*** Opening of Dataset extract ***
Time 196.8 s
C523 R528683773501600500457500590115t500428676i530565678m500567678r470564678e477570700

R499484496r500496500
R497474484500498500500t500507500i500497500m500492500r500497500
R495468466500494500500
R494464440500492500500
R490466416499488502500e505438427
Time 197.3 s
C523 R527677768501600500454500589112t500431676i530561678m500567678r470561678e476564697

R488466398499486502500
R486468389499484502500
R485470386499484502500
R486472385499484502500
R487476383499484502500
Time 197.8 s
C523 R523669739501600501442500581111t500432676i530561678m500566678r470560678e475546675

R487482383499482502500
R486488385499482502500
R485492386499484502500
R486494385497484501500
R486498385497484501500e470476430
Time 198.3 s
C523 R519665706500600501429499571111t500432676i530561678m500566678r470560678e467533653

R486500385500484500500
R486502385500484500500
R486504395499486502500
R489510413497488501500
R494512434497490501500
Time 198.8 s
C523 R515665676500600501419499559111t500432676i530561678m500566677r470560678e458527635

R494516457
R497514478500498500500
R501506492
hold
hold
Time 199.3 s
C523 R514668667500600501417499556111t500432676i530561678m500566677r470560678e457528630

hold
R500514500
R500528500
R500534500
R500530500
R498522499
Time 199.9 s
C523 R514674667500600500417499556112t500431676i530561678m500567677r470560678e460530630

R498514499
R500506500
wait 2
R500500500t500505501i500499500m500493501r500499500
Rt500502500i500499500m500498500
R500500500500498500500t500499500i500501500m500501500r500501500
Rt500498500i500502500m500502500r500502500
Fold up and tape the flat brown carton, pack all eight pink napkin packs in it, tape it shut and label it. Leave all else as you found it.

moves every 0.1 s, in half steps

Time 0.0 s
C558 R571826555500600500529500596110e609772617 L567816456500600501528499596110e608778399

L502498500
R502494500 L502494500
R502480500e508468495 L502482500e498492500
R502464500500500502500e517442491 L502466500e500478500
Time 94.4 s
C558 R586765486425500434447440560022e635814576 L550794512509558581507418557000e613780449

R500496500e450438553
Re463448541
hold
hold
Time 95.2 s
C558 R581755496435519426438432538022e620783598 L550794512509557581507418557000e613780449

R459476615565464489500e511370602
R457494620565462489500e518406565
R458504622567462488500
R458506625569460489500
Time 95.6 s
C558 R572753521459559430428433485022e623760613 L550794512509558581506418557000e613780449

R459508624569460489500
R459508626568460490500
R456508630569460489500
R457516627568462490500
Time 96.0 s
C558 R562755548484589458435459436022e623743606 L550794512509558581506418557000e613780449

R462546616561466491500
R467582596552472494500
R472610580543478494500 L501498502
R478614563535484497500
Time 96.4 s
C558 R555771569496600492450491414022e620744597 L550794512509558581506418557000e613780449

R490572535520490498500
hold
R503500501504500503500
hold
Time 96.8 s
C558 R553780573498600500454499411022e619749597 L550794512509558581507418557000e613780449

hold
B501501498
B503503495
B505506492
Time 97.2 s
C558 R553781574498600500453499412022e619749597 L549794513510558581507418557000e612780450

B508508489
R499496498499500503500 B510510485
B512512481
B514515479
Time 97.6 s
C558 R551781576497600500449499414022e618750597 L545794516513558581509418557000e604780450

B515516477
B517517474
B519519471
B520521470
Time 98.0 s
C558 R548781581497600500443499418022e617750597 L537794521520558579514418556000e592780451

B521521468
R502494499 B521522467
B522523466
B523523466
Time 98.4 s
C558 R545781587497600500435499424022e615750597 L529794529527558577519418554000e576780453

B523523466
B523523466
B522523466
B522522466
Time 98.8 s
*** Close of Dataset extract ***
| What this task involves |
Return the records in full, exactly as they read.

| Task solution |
Time 196.8 s
C523 R528683773501600500457500590115t500428676i530565678m500567678r470564678e477570700

R499484496r500496500
R497474484500498500500t500507500i500497500m500492500r500497500
R495468466500494500500
R494464440500492500500
R490466416499488502500e505438427
Time 197.3 s
C523 R527677768501600500454500589112t500431676i530561678m500567678r470561678e476564697

R488466398499486502500
R486468389499484502500
R485470386499484502500
R486472385499484502500
R487476383499484502500
Time 197.8 s
C523 R523669739501600501442500581111t500432676i530561678m500566678r470560678e475546675

R487482383499482502500
R486488385499482502500
R485492386499484502500
R486494385497484501500
R486498385497484501500e470476430
Time 198.3 s
C523 R519665706500600501429499571111t500432676i530561678m500566678r470560678e467533653

R486500385500484500500
R486502385500484500500
R486504395499486502500
R489510413497488501500
R494512434497490501500
Time 198.8 s
C523 R515665676500600501419499559111t500432676i530561678m500566677r470560678e458527635

R494516457
R497514478500498500500
R501506492
hold
hold
Time 199.3 s
C523 R514668667500600501417499556111t500432676i530561678m500566677r470560678e457528630

hold
R500514500
R500528500
R500534500
R500530500
R498522499
Time 199.9 s
C523 R514674667500600500417499556112t500431676i530561678m500567677r470560678e460530630

R498514499
R500506500
wait 2
R500500500t500505501i500499500m500493501r500499500
Rt500502500i500499500m500498500
R500500500500498500500t500499500i500501500m500501500r500501500
Rt500498500i500502500m500502500r500502500
Fold up and tape the flat brown carton, pack all eight pink napkin packs in it, tape it shut and label it. Leave all else as you found it.

moves every 0.1 s, in half steps

Time 0.0 s
C558 R571826555500600500529500596110e609772617 L567816456500600501528499596110e608778399

L502498500
R502494500 L502494500
R502480500e508468495 L502482500e498492500
R502464500500500502500e517442491 L502466500e500478500
Time 94.4 s
C558 R586765486425500434447440560022e635814576 L550794512509558581507418557000e613780449

R500496500e450438553
Re463448541
hold
hold
Time 95.2 s
C558 R581755496435519426438432538022e620783598 L550794512509557581507418557000e613780449

R459476615565464489500e511370602
R457494620565462489500e518406565
R458504622567462488500
R458506625569460489500
Time 95.6 s
C558 R572753521459559430428433485022e623760613 L550794512509558581506418557000e613780449

R459508624569460489500
R459508626568460490500
R456508630569460489500
R457516627568462490500
Time 96.0 s
C558 R562755548484589458435459436022e623743606 L550794512509558581506418557000e613780449

R462546616561466491500
R467582596552472494500
R472610580543478494500 L501498502
R478614563535484497500
Time 96.4 s
C558 R555771569496600492450491414022e620744597 L550794512509558581506418557000e613780449

R490572535520490498500
hold
R503500501504500503500
hold
Time 96.8 s
C558 R553780573498600500454499411022e619749597 L550794512509558581507418557000e613780449

hold
B501501498
B503503495
B505506492
Time 97.2 s
C558 R553781574498600500453499412022e619749597 L549794513510558581507418557000e612780450

B508508489
R499496498499500503500 B510510485
B512512481
B514515479
Time 97.6 s
C558 R551781576497600500449499414022e618750597 L545794516513558581509418557000e604780450

B515516477
B517517474
B519519471
B520521470
Time 98.0 s
C558 R548781581497600500443499418022e617750597 L537794521520558579514418556000e592780451

B521521468
R502494499 B521522467
B522523466
B523523466
Time 98.4 s
C558 R545781587497600500435499424022e615750597 L529794529527558577519418554000e576780453

B523523466
B523523466
B522523466
B522522466
Time 98.8 s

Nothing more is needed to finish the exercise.